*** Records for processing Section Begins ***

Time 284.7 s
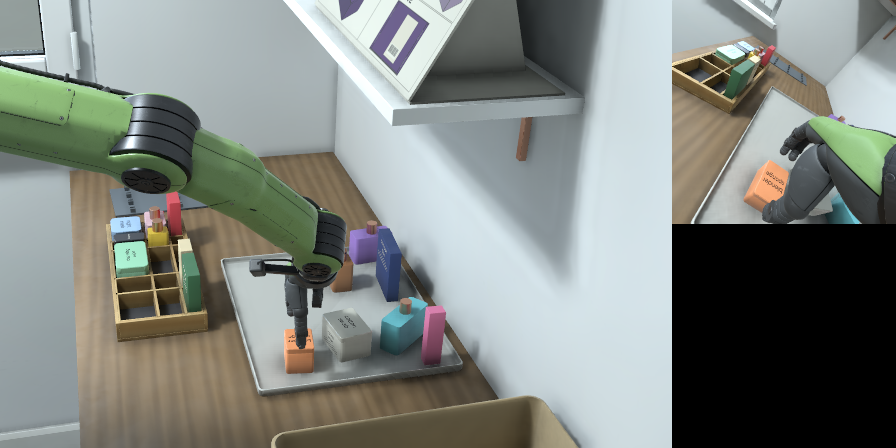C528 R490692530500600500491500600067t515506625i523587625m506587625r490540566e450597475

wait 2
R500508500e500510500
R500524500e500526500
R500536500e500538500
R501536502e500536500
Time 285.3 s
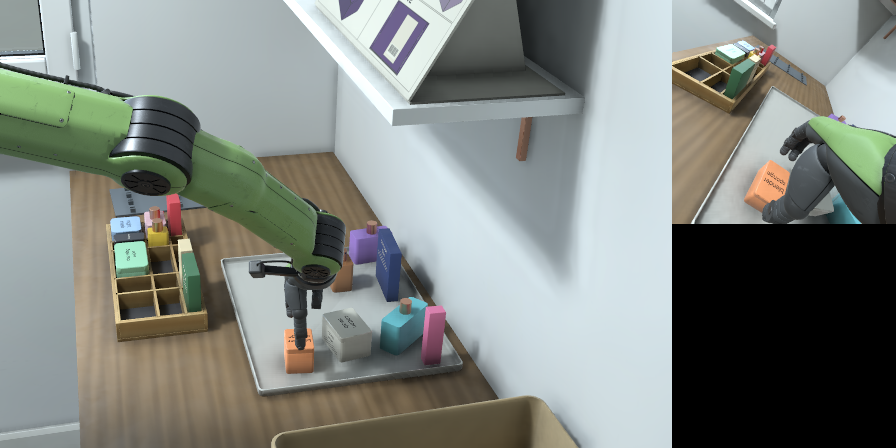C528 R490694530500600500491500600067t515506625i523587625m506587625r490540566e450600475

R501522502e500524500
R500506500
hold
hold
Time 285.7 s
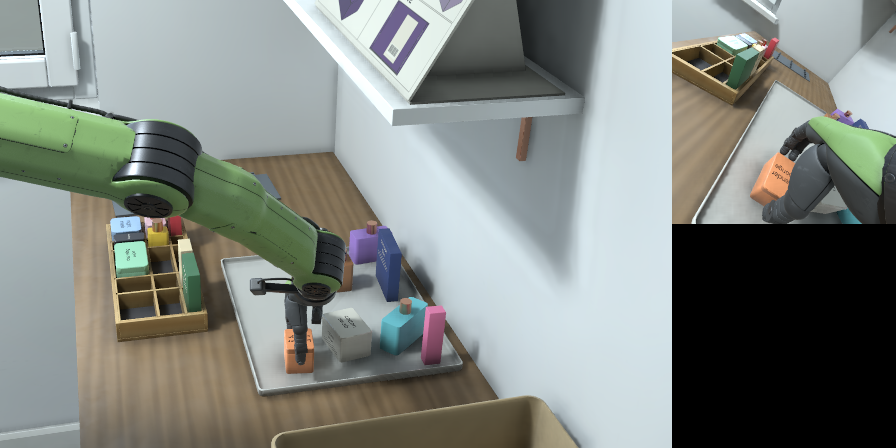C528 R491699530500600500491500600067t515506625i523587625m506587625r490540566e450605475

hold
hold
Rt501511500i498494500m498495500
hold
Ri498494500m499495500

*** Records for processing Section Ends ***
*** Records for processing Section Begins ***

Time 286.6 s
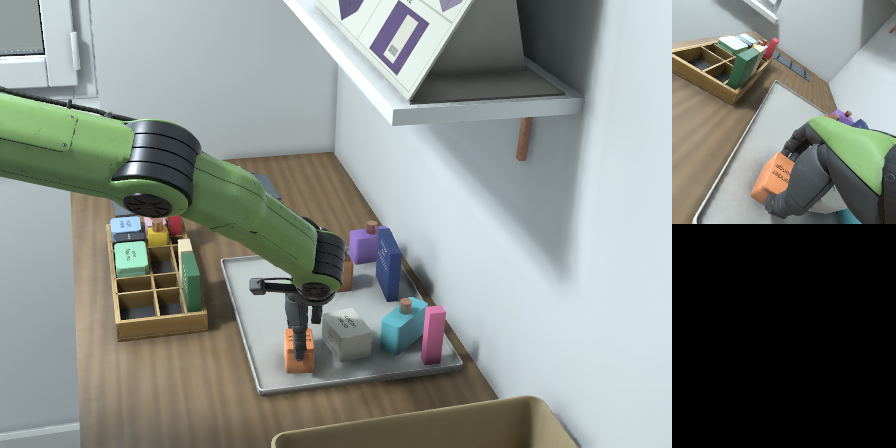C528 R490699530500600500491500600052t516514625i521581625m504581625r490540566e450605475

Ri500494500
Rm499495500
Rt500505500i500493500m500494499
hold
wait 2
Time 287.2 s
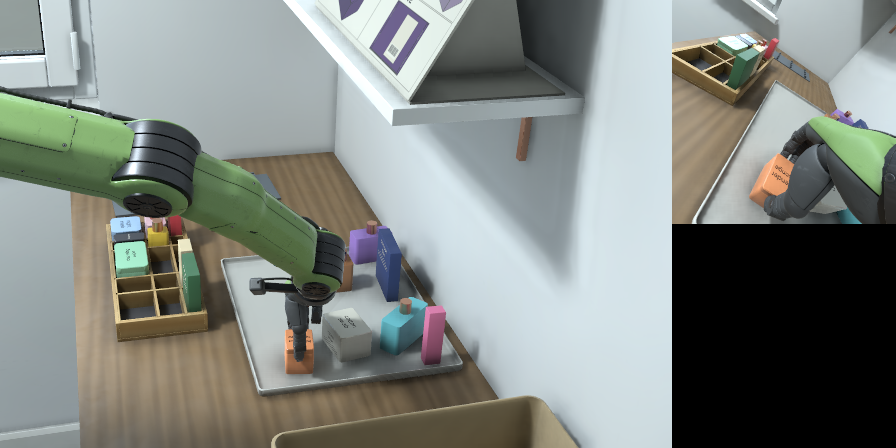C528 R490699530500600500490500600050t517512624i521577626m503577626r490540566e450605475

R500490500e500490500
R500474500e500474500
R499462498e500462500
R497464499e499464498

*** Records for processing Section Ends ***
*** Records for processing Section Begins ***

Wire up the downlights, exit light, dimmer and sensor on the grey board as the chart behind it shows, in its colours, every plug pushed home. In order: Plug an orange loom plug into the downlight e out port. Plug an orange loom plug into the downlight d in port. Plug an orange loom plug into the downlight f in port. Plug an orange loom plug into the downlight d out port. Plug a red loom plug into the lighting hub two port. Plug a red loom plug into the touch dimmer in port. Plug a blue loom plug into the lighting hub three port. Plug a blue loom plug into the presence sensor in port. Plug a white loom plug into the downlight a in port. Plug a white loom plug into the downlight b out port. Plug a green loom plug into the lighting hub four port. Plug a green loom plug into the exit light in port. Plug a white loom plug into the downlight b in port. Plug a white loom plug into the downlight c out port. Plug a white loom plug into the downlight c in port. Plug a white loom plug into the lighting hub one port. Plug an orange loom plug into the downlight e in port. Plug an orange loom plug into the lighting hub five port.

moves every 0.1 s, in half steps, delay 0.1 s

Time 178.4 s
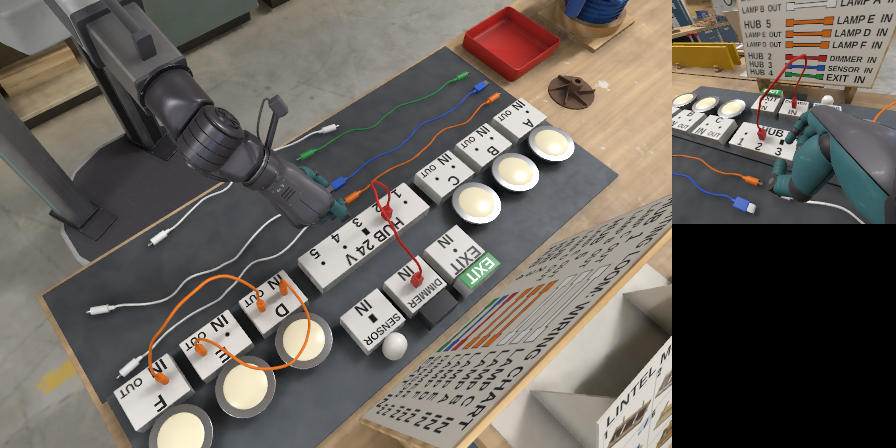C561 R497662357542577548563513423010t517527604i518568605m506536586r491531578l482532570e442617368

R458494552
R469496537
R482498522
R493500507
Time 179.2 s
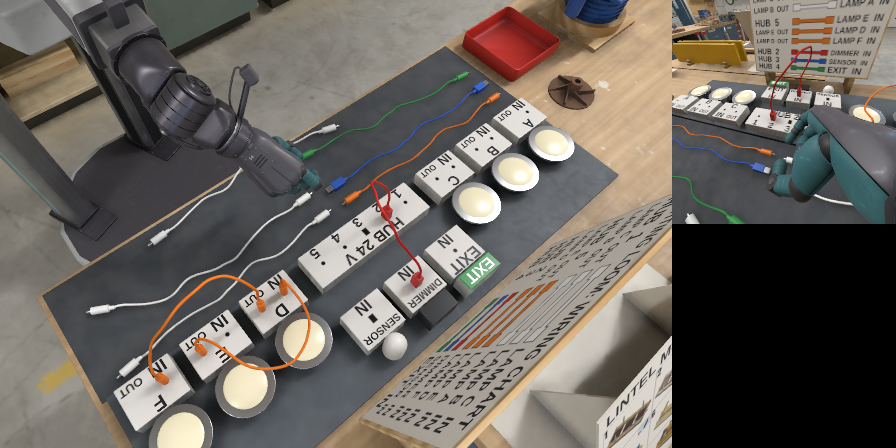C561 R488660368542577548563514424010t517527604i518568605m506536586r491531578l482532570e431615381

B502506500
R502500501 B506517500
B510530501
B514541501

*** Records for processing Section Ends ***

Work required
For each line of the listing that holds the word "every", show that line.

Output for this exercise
Wire up the downlights, exit light, dimmer and sensor on the grey board as the chart behind it shows, in its colours, every plug pushed home. In order: Plug an orange loom plug into the downlight e out port. Plug an orange loom plug into the downlight d in port. Plug an orange loom plug into the downlight f in port. Plug an orange loom plug into the downlight d out port. Plug a red loom plug into the lighting hub two port. Plug a red loom plug into the touch dimmer in port. Plug a blue loom plug into the lighting hub three port. Plug a blue loom plug into the presence sensor in port. Plug a white loom plug into the downlight a in port. Plug a white loom plug into the downlight b out port. Plug a green loom plug into the lighting hub four port. Plug a green loom plug into the exit light in port. Plug a white loom plug into the downlight b in port. Plug a white loom plug into the downlight c out port. Plug a white loom plug into the downlight c in port. Plug a white loom plug into the lighting hub one port. Plug an orange loom plug into the downlight e in port. Plug an orange loom plug into the lighting hub five port.
moves every 0.1 s, in half steps, delay 0.1 s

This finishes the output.